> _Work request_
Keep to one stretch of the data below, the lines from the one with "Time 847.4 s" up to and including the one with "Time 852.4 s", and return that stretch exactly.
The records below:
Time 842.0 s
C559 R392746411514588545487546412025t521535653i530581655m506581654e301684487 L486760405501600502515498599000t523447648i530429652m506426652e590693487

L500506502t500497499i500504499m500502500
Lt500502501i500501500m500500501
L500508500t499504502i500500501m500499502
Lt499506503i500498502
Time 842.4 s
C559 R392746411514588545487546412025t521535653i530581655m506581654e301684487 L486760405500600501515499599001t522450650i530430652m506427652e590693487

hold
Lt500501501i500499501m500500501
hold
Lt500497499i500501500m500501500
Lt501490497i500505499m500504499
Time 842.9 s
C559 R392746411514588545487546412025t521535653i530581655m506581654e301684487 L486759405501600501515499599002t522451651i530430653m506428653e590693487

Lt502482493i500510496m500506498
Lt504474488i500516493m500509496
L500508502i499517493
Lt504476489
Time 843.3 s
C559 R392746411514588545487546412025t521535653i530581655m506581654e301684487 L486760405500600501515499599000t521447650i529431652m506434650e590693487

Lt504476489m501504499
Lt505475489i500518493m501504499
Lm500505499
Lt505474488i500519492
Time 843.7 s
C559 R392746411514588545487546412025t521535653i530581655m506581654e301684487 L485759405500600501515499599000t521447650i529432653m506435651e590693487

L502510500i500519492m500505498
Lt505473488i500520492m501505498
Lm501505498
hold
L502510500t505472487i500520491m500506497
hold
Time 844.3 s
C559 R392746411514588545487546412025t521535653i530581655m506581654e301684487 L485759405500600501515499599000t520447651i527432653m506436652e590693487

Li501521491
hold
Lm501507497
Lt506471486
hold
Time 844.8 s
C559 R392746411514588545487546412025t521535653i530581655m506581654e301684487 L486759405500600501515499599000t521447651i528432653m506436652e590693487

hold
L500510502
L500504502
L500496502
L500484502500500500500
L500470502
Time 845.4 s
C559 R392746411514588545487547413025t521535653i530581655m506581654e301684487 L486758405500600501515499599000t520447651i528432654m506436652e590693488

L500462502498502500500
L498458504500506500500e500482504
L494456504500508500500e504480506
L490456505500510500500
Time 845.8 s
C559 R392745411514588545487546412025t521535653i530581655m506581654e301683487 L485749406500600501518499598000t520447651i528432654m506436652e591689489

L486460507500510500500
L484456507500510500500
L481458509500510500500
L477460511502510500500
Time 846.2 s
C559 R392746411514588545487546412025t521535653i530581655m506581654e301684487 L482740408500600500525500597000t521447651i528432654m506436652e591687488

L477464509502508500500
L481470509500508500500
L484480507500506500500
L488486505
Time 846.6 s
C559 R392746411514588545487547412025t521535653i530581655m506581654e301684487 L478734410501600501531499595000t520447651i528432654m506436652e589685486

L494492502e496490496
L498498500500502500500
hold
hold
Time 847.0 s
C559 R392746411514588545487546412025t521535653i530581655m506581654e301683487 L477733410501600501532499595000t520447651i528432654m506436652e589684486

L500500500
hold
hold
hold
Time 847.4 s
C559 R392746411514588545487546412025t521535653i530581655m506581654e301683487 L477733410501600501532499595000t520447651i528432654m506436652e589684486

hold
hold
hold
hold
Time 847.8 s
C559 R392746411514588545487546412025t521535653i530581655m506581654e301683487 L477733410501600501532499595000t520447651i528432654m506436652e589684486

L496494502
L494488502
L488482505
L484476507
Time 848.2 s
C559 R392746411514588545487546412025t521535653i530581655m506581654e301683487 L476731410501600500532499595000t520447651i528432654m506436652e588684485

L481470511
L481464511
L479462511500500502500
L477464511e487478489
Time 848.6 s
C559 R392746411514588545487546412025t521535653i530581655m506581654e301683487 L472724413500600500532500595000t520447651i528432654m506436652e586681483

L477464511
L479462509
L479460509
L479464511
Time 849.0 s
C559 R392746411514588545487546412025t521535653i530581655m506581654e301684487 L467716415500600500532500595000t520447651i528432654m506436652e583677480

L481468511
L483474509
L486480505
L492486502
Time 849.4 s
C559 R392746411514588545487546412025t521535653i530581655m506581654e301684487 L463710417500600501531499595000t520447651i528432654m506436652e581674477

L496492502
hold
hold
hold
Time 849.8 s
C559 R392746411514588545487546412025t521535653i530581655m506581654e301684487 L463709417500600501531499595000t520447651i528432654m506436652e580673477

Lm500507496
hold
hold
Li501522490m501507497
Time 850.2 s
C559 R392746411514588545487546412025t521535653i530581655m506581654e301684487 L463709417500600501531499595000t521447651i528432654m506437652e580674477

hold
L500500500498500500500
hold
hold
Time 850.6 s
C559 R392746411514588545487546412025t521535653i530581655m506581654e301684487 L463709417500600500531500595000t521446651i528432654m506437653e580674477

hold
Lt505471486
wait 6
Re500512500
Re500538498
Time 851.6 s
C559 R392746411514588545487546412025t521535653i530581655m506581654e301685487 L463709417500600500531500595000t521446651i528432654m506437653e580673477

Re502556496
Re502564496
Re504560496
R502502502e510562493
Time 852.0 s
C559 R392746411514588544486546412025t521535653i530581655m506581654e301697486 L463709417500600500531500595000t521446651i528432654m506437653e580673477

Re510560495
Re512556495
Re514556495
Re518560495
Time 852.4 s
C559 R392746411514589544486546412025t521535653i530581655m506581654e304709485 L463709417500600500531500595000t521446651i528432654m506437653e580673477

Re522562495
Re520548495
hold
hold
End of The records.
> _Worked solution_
Time 847.4 s
C559 R392746411514588545487546412025t521535653i530581655m506581654e301683487 L477733410501600501532499595000t520447651i528432654m506436652e589684486

hold
hold
hold
hold
Time 847.8 s
C559 R392746411514588545487546412025t521535653i530581655m506581654e301683487 L477733410501600501532499595000t520447651i528432654m506436652e589684486

L496494502
L494488502
L488482505
L484476507
Time 848.2 s
C559 R392746411514588545487546412025t521535653i530581655m506581654e301683487 L476731410501600500532499595000t520447651i528432654m506436652e588684485

L481470511
L481464511
L479462511500500502500
L477464511e487478489
Time 848.6 s
C559 R392746411514588545487546412025t521535653i530581655m506581654e301683487 L472724413500600500532500595000t520447651i528432654m506436652e586681483

L477464511
L479462509
L479460509
L479464511
Time 849.0 s
C559 R392746411514588545487546412025t521535653i530581655m506581654e301684487 L467716415500600500532500595000t520447651i528432654m506436652e583677480

L481468511
L483474509
L486480505
L492486502
Time 849.4 s
C559 R392746411514588545487546412025t521535653i530581655m506581654e301684487 L463710417500600501531499595000t520447651i528432654m506436652e581674477

L496492502
hold
hold
hold
Time 849.8 s
C559 R392746411514588545487546412025t521535653i530581655m506581654e301684487 L463709417500600501531499595000t520447651i528432654m506436652e580673477

Lm500507496
hold
hold
Li501522490m501507497
Time 850.2 s
C559 R392746411514588545487546412025t521535653i530581655m506581654e301684487 L463709417500600501531499595000t521447651i528432654m506437652e580674477

hold
L500500500498500500500
hold
hold
Time 850.6 s
C559 R392746411514588545487546412025t521535653i530581655m506581654e301684487 L463709417500600500531500595000t521446651i528432654m506437653e580674477

hold
Lt505471486
wait 6
Re500512500
Re500538498
Time 851.6 s
C559 R392746411514588545487546412025t521535653i530581655m506581654e301685487 L463709417500600500531500595000t521446651i528432654m506437653e580673477

Re502556496
Re502564496
Re504560496
R502502502e510562493
Time 852.0 s
C559 R392746411514588544486546412025t521535653i530581655m506581654e301697486 L463709417500600500531500595000t521446651i528432654m506437653e580673477

Re510560495
Re512556495
Re514556495
Re518560495
Time 852.4 s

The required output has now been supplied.